De hecho, se cree que fue el propio Tiziano y su corte de admiradores y aprendices quienes decidieron que Jacomo Robusti jamás sería conocido por su propio nombre sino como el hijo del Tintorero. Por eso, Jacomo esperó con paciencia su muerte, porque creía que “la guerra la gana no el que gana una batlla sino el que vive una día más que su enemigo”. Sólo con su muerte, Tintoretto consiguió entrar en el Palacio Ducal y dejar de pintar para la pequeña burguesía, aquella a la que había regalado sus cuadros pensando más en su fama (y en los futuros encargos) que en el dinero. Tintoretto nunca pensó en el dinero, Tiziano no podía pensar en otra cosa.

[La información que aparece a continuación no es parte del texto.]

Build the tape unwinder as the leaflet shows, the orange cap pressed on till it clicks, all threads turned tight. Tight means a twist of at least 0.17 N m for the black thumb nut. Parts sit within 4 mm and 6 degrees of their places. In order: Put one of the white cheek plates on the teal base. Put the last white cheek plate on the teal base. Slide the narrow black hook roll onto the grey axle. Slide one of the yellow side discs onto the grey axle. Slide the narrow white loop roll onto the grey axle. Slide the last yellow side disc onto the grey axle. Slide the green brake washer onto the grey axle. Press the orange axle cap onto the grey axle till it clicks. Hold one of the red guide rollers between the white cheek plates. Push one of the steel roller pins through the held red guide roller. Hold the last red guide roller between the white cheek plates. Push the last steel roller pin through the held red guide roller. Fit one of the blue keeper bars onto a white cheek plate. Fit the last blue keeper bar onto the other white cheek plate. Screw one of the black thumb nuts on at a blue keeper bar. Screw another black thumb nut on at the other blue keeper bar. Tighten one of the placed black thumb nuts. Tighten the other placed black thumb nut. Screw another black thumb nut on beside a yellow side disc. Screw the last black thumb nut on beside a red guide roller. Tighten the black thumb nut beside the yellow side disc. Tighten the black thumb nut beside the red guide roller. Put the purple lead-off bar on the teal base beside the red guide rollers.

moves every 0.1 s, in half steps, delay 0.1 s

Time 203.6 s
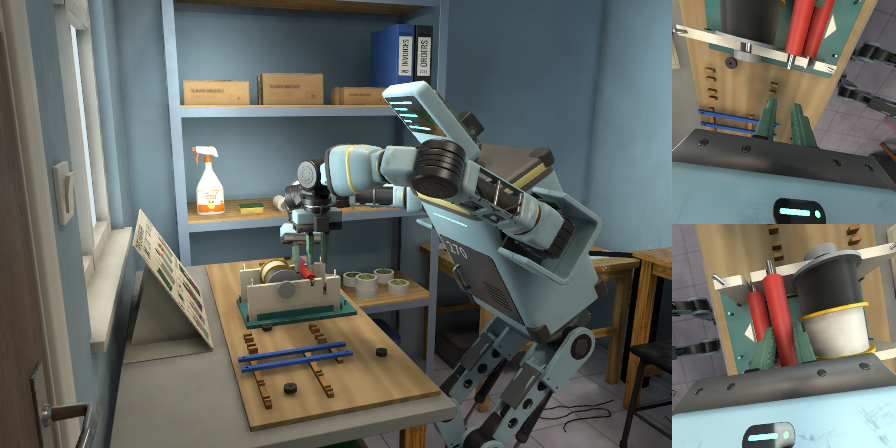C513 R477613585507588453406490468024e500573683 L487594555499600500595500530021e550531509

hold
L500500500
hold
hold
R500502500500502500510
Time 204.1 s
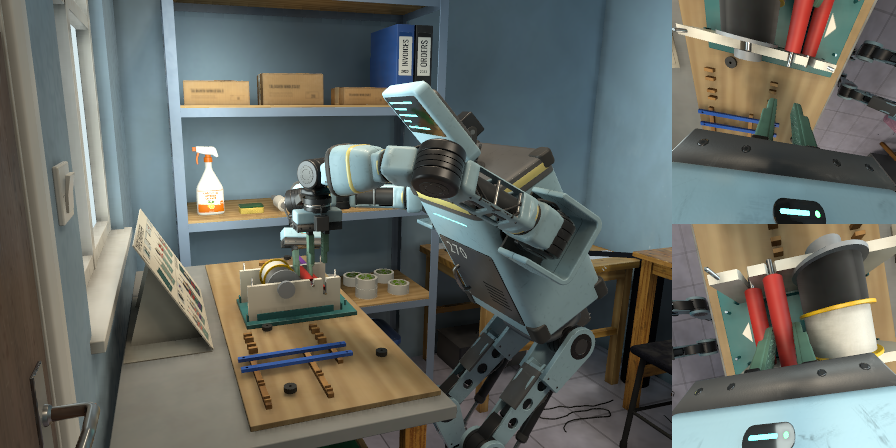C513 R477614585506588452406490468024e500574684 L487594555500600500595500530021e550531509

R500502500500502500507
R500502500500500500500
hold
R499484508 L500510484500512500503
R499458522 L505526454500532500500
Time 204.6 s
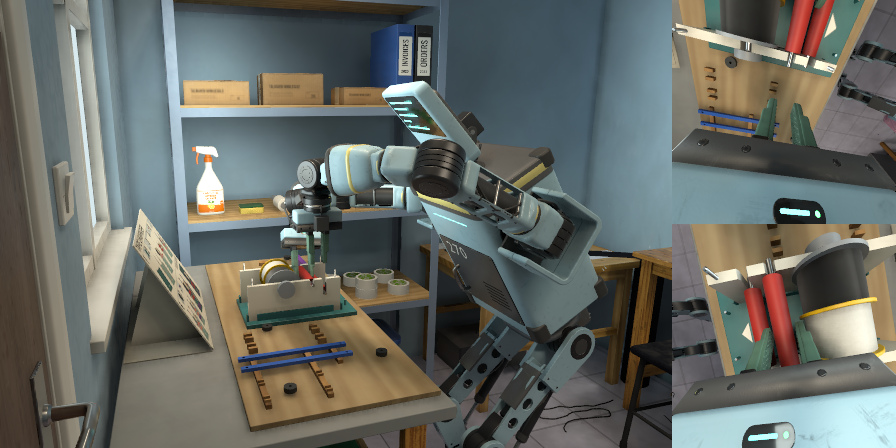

Reconocido entre sus contemporáneos como “el sol entre las estrellas”, Tiziano, hijo de un distinguido concejal y militar, tuvo una vida fácil. Se trasladó a Venecia porque quería pintar, aunque en su familia nadie antes lo había hecho. Una vez allí ingresó en el taller de Sebastiano Zuccato, donde se formó la primera generación de la Escuela de Venecia, a las órdenes de Giovanni Bellini. Y Bellini fue la sombra que oscurecía el futuro del Maestro hasta que desapareció (en 1516). Entonces quedaban aún dos años para que naciera Tintoretto, que, al contrario que Tiziano, tuvo una vida bastante complicada. Para empezar, era el mayor de 21 hermanos. Vivió en la estrechez económica hasta el último de sus días (de hecho, dejó a su mujer, la niña a la que se había prometido, y a sus nueve hijos, en la ruina), fiel a sus principios, dio lo poco que tenía a quienes no eran tan afortunados como él, que se contentaba con pintar en una habitación sin ventanas y con dormir en un colchón en el suelo.

“A Tintoretto siempre le gustaron los desafíos, se crió como autodidacta cuando descubrió que no podía ser discípulo de Tiziano. Se formó con pintores menores y desde las altas esferas siempre se le reprochó esa parte artesanal”, cuenta Mazzucco. “Le consideraban un plebeyo y nadie lo quería en palacio. Se limitaba a hacer cuadros para los pescadores, que le pagaban muy poco”, asegura la escritora, y añade: “De hecho, cuando murió Tiziano y el Palacio Ducal le hizo su primer encargo, Tintoretto se lo pasó a su hijo, como una forma de desprecio”. Cuando finalmente se le abrieron las puertas de la Gran Venecia “igualmente tuvo una relación ambigua con el poder” porque “él siempre prefería ayudar a los pobres que pintar para los ricos”, concluye la escritora.